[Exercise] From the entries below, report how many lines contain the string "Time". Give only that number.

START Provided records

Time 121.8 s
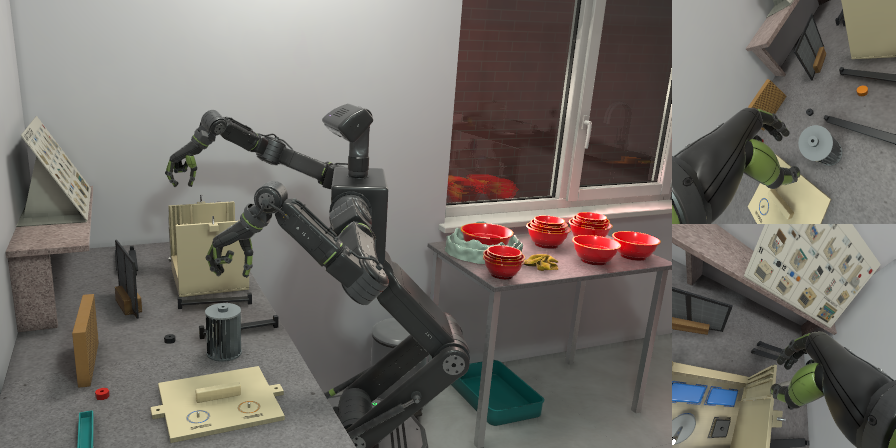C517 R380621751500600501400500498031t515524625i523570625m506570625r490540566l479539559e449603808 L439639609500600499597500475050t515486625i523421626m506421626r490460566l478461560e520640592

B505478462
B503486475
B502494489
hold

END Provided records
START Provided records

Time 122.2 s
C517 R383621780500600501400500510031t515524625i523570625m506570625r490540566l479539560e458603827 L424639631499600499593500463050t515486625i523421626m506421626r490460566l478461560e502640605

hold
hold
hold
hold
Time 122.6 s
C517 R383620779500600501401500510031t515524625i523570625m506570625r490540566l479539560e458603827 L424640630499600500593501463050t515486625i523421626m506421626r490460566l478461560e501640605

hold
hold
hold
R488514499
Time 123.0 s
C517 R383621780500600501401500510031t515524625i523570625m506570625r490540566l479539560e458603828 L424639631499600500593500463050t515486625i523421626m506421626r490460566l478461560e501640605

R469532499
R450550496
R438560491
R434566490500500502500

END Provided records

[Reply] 4